Uno de los más graciosos era el exjugador Félix Micolta, quien se arrojaba a la hierba y se arrastraba como si fuera un cocodrilo.
Por: Iván Peña Ropaín.
En vista de que ya “salió del clóset” la moda, si es que se le puede llamar así, o la locura, como lo catalogan muchos, del denominado “Therians”, personas que se identifican, en un plano psicológico o espiritual, con un animal, y que ha tenido una “explosión” en Argentina, cabe rememorar un poco a aquellos jugadores que en nuestro fútbol colombiano siempre profesaban, o advertían ser, algún animal en sus celebraciones de gol.
Tal como se les ve comportarse hoy día a muchos “pelaos”, a los que ya tildan internautas de “orates” y otros calificativos más, haciendo gesticulaciones de perros, gatos, zorros, gorilas, entre otros, así mismo se les percibió y percibe a jugadores profesionales.
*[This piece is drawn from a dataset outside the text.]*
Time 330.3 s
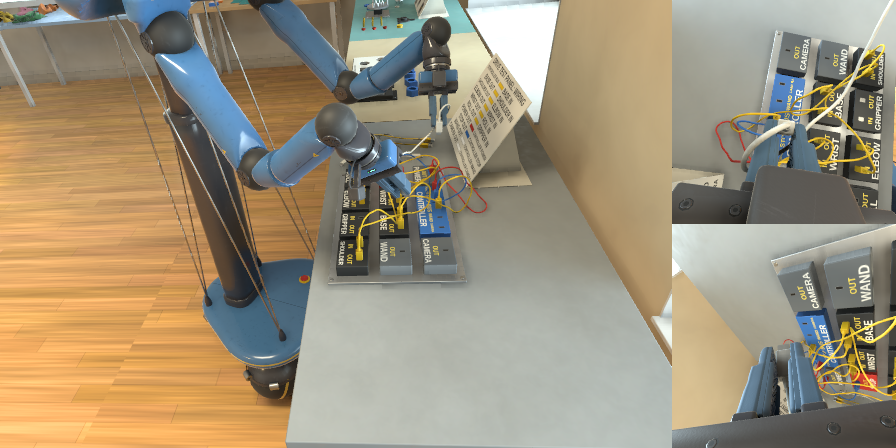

Por ejemplo, uno de los más recordados es el exdelantero atlanticense Wilson Carpintero, de 48 años, quien se autodenominaba un “pájaro carpintero”, ave que ejemplificaba en sus celebraciones de gol cuando se acercaba a uno de los palos del arco y lo “golpeaba con un pico imaginario”.
También cae en esta criba Jair “El Chigüiro” Benítez, de 47 años, a quien apodaron así desde que comenzó su carrera como futbolista por su supuesto parecido con esa especie de roedor nativo de Sudamérica.
Mencionemos igualmente al extremo nariñense Félix Micolta, de 36 años, quien sigue activo y a quien se le vio siempre, al momento de una diana convertida, arrastrarse por el gramado haciendo las veces de un cocodrilo.

Sin duda, son varios los futbolistas y exfutbolistas que se creyeron o creen algún animal, mencionando a otro de ese lote: el cesarense Martín Arzuaga, quien, cuando convertía en la portería contraria, se las tiraba de toro; por ello lo conocen con el remoquete del “Toro” Arzuaga.
Igualmente, el exatacante nariñense Jairo Castillo (48 años), al que le decían el Tigre por sus gestos tras un gol; el extremo caleño que actualmente milita en Vasco da Gama de Brasil, Marino Hinestroza, de 23 años, quien casi siempre hace el ademán de una “tigresa”; y el delantero del Al-Wasl de Emiratos Árabes Unidos, Miguel Ángel Borja (33 años), quien se cree colibrí.